In the agreement, Genentech, a member of the Roche group, will pay UK-based Immunocore €87.3M ($100M) in an upfront payment and further undisclosed milestone payments as the immunotherapy progresses towards the clinic.
Immunocore’s drug is a fusion protein that combines engineered T cell proteins with antibody fragments. One end of the fusion protein binds with specific antigens on the surface of tumor cells, whereas the other end binds with activation proteins on the surface of passing T cells. This makes the T cells kill the cancer cells that the drug is bound to.
After clinical proof-of-concept, the partners will decide whether they keep co-developing the treatment or whether Genentech will get a full license for the technology.

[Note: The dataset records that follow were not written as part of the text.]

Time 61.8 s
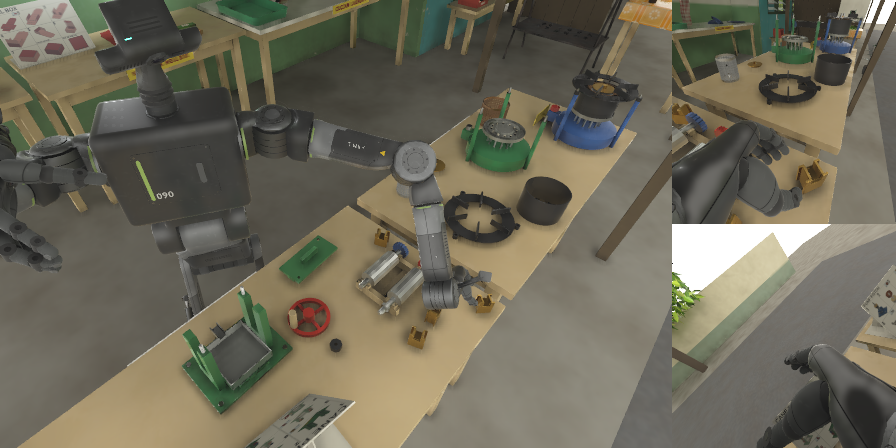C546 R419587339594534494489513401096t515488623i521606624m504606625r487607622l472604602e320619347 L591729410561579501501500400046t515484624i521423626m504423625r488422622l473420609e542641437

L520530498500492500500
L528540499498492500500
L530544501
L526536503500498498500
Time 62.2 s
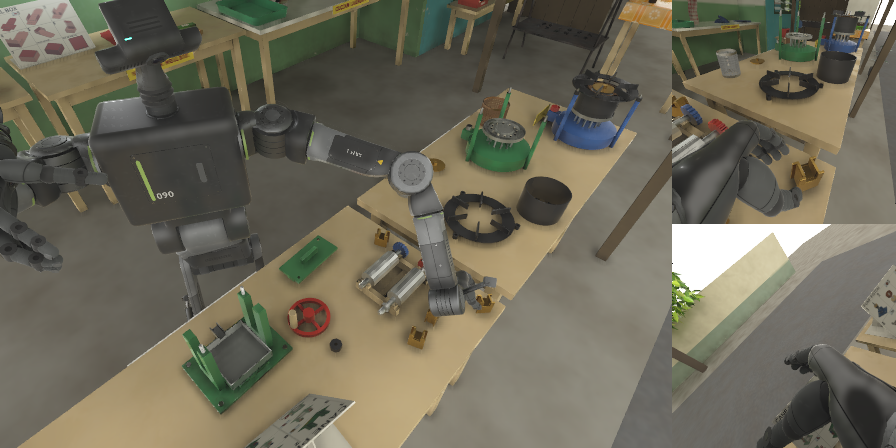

The partners plan to test the therapy in human patients for the first time in 2019. This trial will test the safety of the treatment in patients with solid tumors, such as esophageal, bladder and gastric cancer. Immunocore’s therapy will be tested as both on its own and also combined with atezolizumab, a market-approved immunotherapy for solid tumors.
Immunocore’s partnership with Genentech began in 2013, to use Immunocore’s tech to discover new cancer targets. This latest move is an expansion of that partnership.
A member of the very exclusive European billion-euro club, Immunocore also has partnerships with other big names. With Medimmune, it has a treatment in the clinic for the skin cancer cutaneous melanoma, and it has begun a Phase I trial of a treatment for solid tumors, developed in collaboration with GSK.
Hopefully, Immunocore’s two-in-one molecule will prove less problematic than Affimed’s, which had to halt Phase I trials after the death of one patient. Affimed’s treatment under trial was an antibody construct that binds both to T cells and to cancerous B cells in patients with blood cancer. Affimed is still in the game, however, as its lead compound, another antibody construct, is undergoing Phase IIa for the treatment of the blood cancer Hodgkin Lymphoma.